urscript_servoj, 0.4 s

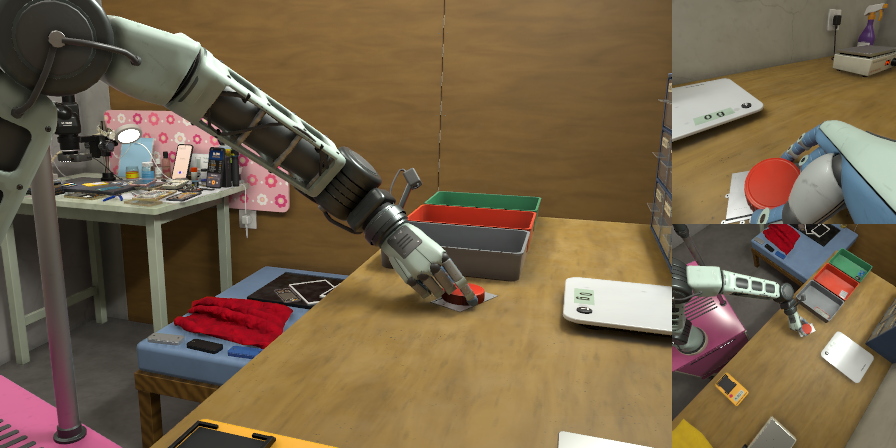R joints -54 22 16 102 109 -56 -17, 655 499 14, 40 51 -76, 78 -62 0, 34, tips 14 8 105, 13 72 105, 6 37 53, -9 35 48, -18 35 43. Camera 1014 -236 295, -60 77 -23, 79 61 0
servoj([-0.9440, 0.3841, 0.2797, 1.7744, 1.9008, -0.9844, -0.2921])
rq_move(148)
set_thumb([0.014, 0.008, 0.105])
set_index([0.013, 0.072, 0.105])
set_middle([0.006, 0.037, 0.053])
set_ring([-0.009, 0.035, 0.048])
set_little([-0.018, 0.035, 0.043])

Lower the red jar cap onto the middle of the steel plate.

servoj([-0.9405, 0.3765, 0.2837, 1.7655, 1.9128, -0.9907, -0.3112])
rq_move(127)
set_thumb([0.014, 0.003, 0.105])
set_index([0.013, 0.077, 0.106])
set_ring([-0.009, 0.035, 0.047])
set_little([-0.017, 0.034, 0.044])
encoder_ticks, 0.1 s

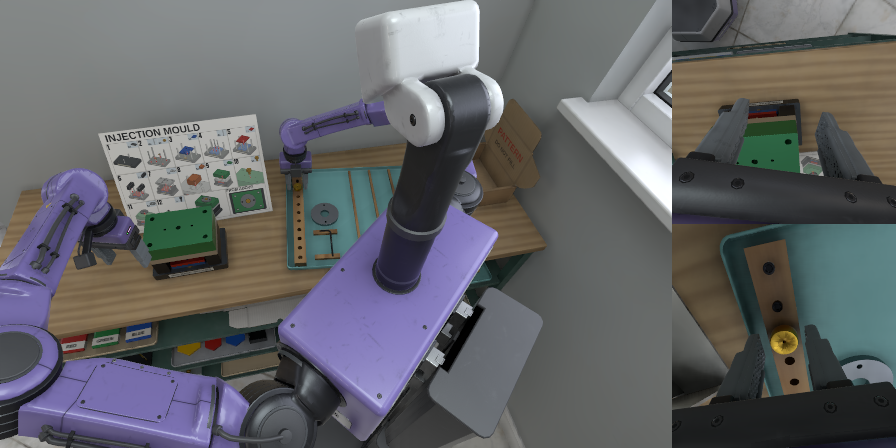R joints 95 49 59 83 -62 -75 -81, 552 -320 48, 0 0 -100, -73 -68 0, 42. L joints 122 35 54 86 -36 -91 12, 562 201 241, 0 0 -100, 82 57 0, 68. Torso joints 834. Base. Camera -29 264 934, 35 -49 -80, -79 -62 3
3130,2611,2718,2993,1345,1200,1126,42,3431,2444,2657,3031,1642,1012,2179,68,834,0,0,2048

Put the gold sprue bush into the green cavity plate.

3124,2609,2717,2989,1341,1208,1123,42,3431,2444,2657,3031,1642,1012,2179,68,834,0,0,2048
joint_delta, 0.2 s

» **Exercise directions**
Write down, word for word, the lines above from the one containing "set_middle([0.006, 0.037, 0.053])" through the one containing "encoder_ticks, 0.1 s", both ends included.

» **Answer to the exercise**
set_middle([0.006, 0.037, 0.053])
set_ring([-0.009, 0.035, 0.048])
set_little([-0.018, 0.035, 0.043])

Lower the red jar cap onto the middle of the steel plate.

servoj([-0.9405, 0.3765, 0.2837, 1.7655, 1.9128, -0.9907, -0.3112])
rq_move(127)
set_thumb([0.014, 0.003, 0.105])
set_index([0.013, 0.077, 0.106])
set_ring([-0.009, 0.035, 0.047])
set_little([-0.017, 0.034, 0.044])
encoder_ticks, 0.1 s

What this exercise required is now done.